Optou-se por repetir na íntegra este capítulo pelo facto de na parte final ser orientado exclusivamente para Sekhmet e não para a divindade sincrética, como se não fosse suficiente invocar Sekhmet-Bastet-Ret, como se o poder de Sekhmet enquanto deusa individual fosse diferente e igualmente necessário.

Profere o falecido no capítulo 174: «Eu fui concebido por Sekhmet, foi Chesmetet quem me deu à luz»326. É uma variante da fórmula encontrada no capítulo 66, analisado supra. Alterando apenas a deusa que dá à luz, mantém-se Sekhmet como a deusa da concepção, podendo ser sintomático do significado e do papel atribuído à deusa leoa, o que não deixa de ter sentido já que a viagem pelo Além era difícil e quem melhor que Sekhmet, a deusa guerreira e da destruição, para salvaguardar a sua prole na dura jornada.

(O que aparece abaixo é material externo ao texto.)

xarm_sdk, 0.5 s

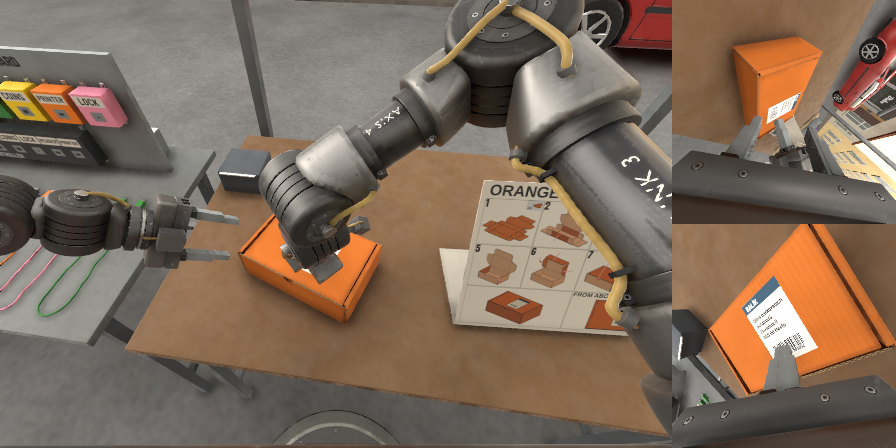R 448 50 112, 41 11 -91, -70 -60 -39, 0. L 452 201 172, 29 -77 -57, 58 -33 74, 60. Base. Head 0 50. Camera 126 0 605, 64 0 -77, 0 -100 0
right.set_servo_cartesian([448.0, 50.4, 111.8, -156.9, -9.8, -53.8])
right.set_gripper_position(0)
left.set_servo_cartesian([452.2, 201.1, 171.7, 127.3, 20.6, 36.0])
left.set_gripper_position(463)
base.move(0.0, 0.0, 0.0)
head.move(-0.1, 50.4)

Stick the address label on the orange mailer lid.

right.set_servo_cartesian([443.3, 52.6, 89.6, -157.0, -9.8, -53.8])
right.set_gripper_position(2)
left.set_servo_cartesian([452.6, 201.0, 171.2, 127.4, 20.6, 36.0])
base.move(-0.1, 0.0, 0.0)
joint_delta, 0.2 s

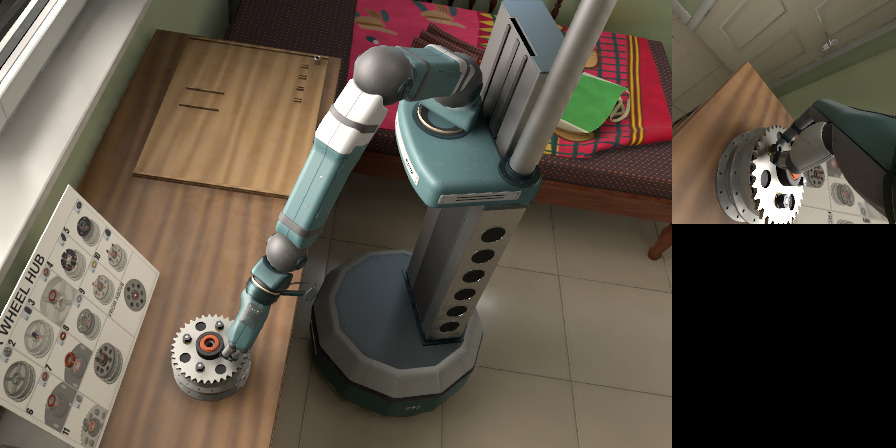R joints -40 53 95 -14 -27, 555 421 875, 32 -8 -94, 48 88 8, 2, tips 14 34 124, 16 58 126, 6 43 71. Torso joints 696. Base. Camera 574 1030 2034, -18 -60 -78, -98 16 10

Por fim, no capítulo 179 diz o morto relativamente aos seus inimigos que «eu tenho poder sobre ele como Sekhmet, a grande»327. Esta descrição, apesar de curta e simples, define

a noção egípcia da deusa leoa, colmatando com um epíteto já observado: a grande. Pode, ainda, inferir-se sobre algo nas entrelinhas: o facto de ser aqui invocado o nome de Sekhmet, neste contexto, parece significar que ela seria, de facto, uma das deusas mais poderosas.